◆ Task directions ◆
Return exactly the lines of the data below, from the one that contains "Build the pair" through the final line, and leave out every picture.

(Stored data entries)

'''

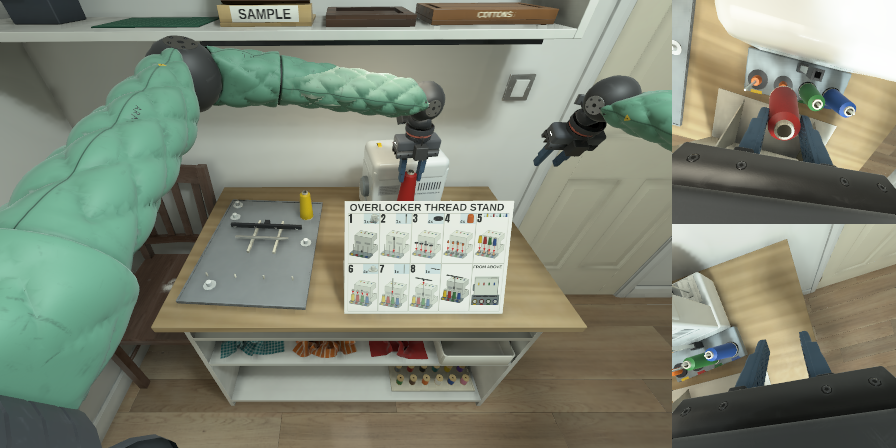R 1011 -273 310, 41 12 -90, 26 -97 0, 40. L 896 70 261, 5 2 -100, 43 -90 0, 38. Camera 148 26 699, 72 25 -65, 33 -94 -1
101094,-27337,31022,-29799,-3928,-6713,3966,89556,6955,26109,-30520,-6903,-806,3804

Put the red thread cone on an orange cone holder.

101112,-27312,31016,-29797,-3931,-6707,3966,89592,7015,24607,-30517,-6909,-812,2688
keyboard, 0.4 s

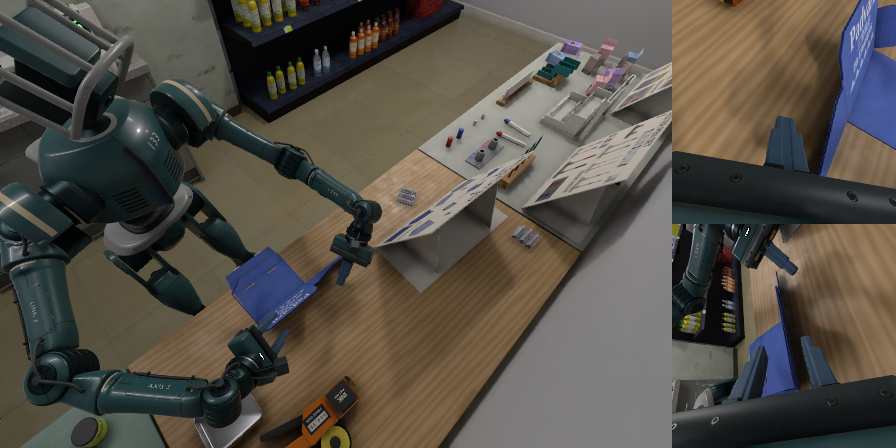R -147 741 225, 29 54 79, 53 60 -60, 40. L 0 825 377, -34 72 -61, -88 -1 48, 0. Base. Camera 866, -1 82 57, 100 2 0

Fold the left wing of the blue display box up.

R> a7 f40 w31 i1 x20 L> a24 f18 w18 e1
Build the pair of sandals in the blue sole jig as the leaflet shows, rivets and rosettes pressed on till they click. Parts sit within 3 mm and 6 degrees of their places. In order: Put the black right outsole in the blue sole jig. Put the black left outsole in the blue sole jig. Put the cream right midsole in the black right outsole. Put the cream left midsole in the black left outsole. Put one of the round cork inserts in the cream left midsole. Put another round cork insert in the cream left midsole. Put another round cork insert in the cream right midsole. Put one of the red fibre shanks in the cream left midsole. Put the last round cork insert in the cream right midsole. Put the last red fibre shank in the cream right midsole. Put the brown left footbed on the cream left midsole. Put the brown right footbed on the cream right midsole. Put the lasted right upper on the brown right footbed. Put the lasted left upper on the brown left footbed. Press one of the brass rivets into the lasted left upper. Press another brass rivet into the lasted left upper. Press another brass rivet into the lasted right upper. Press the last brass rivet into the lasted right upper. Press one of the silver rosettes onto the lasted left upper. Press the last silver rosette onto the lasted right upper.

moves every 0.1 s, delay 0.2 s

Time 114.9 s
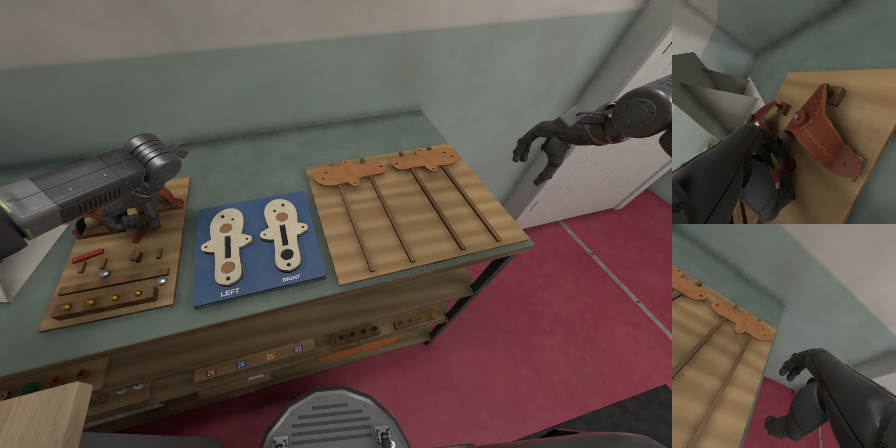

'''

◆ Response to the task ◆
Build the pair of sandals in the blue sole jig as the leaflet shows, rivets and rosettes pressed on till they click. Parts sit within 3 mm and 6 degrees of their places. In order: Put the black right outsole in the blue sole jig. Put the black left outsole in the blue sole jig. Put the cream right midsole in the black right outsole. Put the cream left midsole in the black left outsole. Put one of the round cork inserts in the cream left midsole. Put another round cork insert in the cream left midsole. Put another round cork insert in the cream right midsole. Put one of the red fibre shanks in the cream left midsole. Put the last round cork insert in the cream right midsole. Put the last red fibre shank in the cream right midsole. Put the brown left footbed on the cream left midsole. Put the brown right footbed on the cream right midsole. Put the lasted right upper on the brown right footbed. Put the lasted left upper on the brown left footbed. Press one of the brass rivets into the lasted left upper. Press another brass rivet into the lasted left upper. Press another brass rivet into the lasted right upper. Press the last brass rivet into the lasted right upper. Press one of the silver rosettes onto the lasted left upper. Press the last silver rosette onto the lasted right upper.

moves every 0.1 s, delay 0.2 s

Time 114.9 s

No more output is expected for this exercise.